Trois thèses sont développées dans cet ouvrage. La première thèse est abordée dans le présent tome. Elle attribue la violence exercée sur le héros congolais et sa mort à une causalité lointaine, selon le principe de la macrohistoire de Paul Ricoeur. Il s’agit de la mise en place et de la perpétuation d’un biosémiopouvoir (habitus/sens et pratiques) al-lochtone formalisé par trois textes fondateurs : la bulle du pape Nicolas V, le Code Noir français et l’Acte général de Berlin.
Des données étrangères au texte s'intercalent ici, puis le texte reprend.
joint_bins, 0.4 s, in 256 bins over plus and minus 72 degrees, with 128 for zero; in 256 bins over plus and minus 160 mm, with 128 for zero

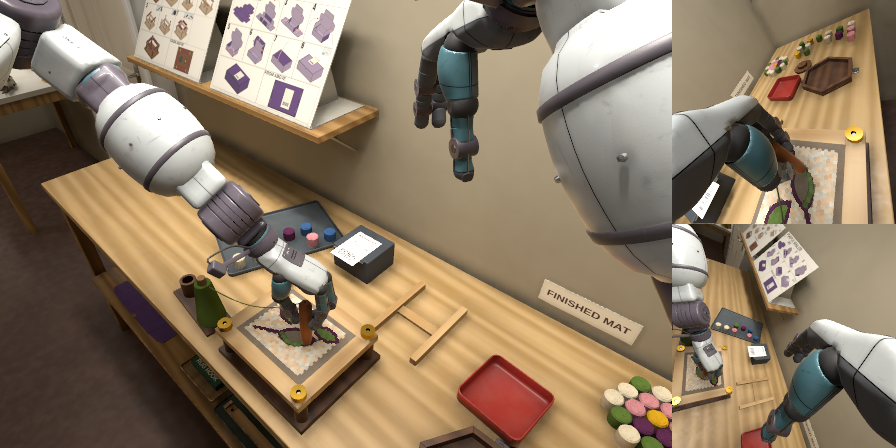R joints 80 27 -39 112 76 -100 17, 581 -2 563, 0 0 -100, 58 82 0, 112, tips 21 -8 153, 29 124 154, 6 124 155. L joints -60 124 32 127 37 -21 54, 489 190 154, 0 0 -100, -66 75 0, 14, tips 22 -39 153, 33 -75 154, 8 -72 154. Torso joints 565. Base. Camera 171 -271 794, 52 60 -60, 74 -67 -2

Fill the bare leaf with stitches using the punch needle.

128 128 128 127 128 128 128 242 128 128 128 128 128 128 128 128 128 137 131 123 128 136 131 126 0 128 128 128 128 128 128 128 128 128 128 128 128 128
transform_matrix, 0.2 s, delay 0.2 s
Selon le premier texte, l’Eglise catholique et le Pape Nicolas V bénissent l’esclavage et la traite négrière (le 8 janvier 1454). Le deuxième texte (Code Noir français) est un Edit qui a servi de règlement pour le gouvernement et l’administration de la justice, police, discipline et le commerce des esclaves nègres dans la province et colonie de la Louisiane, en 1685. Tandis que l’Acte général de Berlin, dans son deuxième des sept chapitres traite de la «Déclaration concernant la traite des esclaves».
En conclusion, l’auteur estime, avec raison, qu’il est permis de positionner Lumumba dans la lignée de Yanga, Nkan-ga Vita, Kimpa Vita, Makandal, Toussaint Louverture, Behanzin, Kimbangu…Bref, au rang de toutes ces personnalités noires ayant marqué l’histoire aussi bien de la RDC (Royaume Kongo) que de l’Afrique. Histoire que plusieurs d’entre elles ont marquée d’un sceau sanguinolent. Aux yeux du dominant, Lumumba n’était rien d’autre qu’un de ses esclaves qui, de tout temps, ont cherché à s’émanciper. Comme ces personnalités.
Publié aux éditions du Net, Ceci n’est pas (qu’) une dent comporte 350 pages.
Qui est l'auteur?
Professeur de communication et journalisme à l'Université des sciences de l'information et de la communication (Unisic), à Kinshasa, Jean-Claude Matumweni Makwala a déjà publié deux ouvrages (2007, 2009) et de nombreux articles.